Fei Liu, ricercatore della qualità dell’aria presso il Goddard Space Flight Center della NASA, ha dichiarato che questa è la prima volta che si assiste ad un calo così significativo su un’area così ampia per un evento specifico. Le riprese drammatiche del satellite Copernicus dell’ESA condivise lo scorso venerdì hanno mostrato un  ‘notevole calo’ dell’inquinamento atmosferico anche in Italia dopo il blocco imposto per il coronavirus. Il calo delle emissioni di biossido di azoto nella Pianura Padana nel nord Italia è particolarmente evidente. Ciò è avvenuto dopo che il paese ha chiuso bar, pub, ristoranti e altri luoghi nel tentativo di impedire la diffusione del virus. Queste misure hanno a loro volta ridotto il traffico, e quindi l’inquinamento atmosferico e industriale. Anche la chiusura degli aeroporti ed il conseguente calo del numero di voli ha contribuito drammaticamente sulla riduzione dell’inquinamento atmosferico.

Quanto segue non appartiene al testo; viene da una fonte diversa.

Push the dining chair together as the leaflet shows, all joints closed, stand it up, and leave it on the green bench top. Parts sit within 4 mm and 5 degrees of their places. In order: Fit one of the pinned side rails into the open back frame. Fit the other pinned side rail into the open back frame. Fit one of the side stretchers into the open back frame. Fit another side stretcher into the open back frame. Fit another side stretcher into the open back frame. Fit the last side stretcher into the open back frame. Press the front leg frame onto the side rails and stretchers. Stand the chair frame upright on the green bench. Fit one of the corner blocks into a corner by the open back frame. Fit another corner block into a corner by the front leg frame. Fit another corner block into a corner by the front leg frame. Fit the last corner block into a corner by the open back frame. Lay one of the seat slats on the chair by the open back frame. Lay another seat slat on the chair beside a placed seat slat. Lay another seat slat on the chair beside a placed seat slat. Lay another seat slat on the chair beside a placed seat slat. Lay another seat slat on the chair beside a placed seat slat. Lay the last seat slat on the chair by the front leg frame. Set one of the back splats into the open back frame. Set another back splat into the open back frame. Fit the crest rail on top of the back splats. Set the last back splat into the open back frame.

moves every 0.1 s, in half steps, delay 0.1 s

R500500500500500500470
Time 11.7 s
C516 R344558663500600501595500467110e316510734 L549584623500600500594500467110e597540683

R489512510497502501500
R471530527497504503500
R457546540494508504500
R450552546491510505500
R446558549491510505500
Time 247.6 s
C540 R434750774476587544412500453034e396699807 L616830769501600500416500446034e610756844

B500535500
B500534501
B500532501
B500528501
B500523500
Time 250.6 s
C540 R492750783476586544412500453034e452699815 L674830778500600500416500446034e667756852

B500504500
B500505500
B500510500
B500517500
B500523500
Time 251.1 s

 Il servizio di monitoraggio dell’atmosfera Copernicus (CAMS) ha, inoltre, comunicato in una nota, che ha osservato una diminuzione dell’inquinamento da atmosferico anche da PM2.5, per il mese di febbraio, tra il 20 e il 30 per cento, rispetto ai tre anni precedenti. Il PM2.5 è uno degli inquinanti atmosferici più dannosi per quanto riguarda gli impatti sulla salute secondo l’Organizzazione mondiale della sanità. Il PM2.5 identifica una classificazione numerica data alle polveri sottili in base alle dimensioni medie delle loro particelle. Il metodo di misurazione è regolato nell’Unione Europea. Di massima più il numero è basso, più le polveri sono sottili e più sono pericolose per la salute sia degli esseri umani che degli animali. Infatti mentre il PM 10 raggiunge solo i bronchi, la trachea e vie respiratorie superiori, il PM 2,5 è in grado di penetrare negli alveoli polmonari con eventuale diffusione nel sangue. Nelle donne ci sono evidenza che il PM 2,5 venga ad accumularsi nel seno causando il cancro al seno. Il PM 2,5 è dunque parte di ciò che è definito polveri sottili. Si calcola che per una presenza di PM 2,5 superiore di 10 punti rispetto al massimo consentito vi sia un incremento della probabilità di contrarre il cancro pari al 7%.

Tenendo presente questi dati, è importante la lezione che si può imparare da questa situazione. Bisognerà cominciare a tener presente le conseguenze, spesso nascoste, che il nostro modo attuale di vivere pone sulla nostra salute e sui mezzi di sussistenza della nostra società. Gli scienziati ci dicono che epidemie come Covid-19 si verificheranno con frequenza sempre più crescente.  Quindi pulire l’ambiente e combattere l’inquinamento è un investimento fondamentale per un futuro più sano.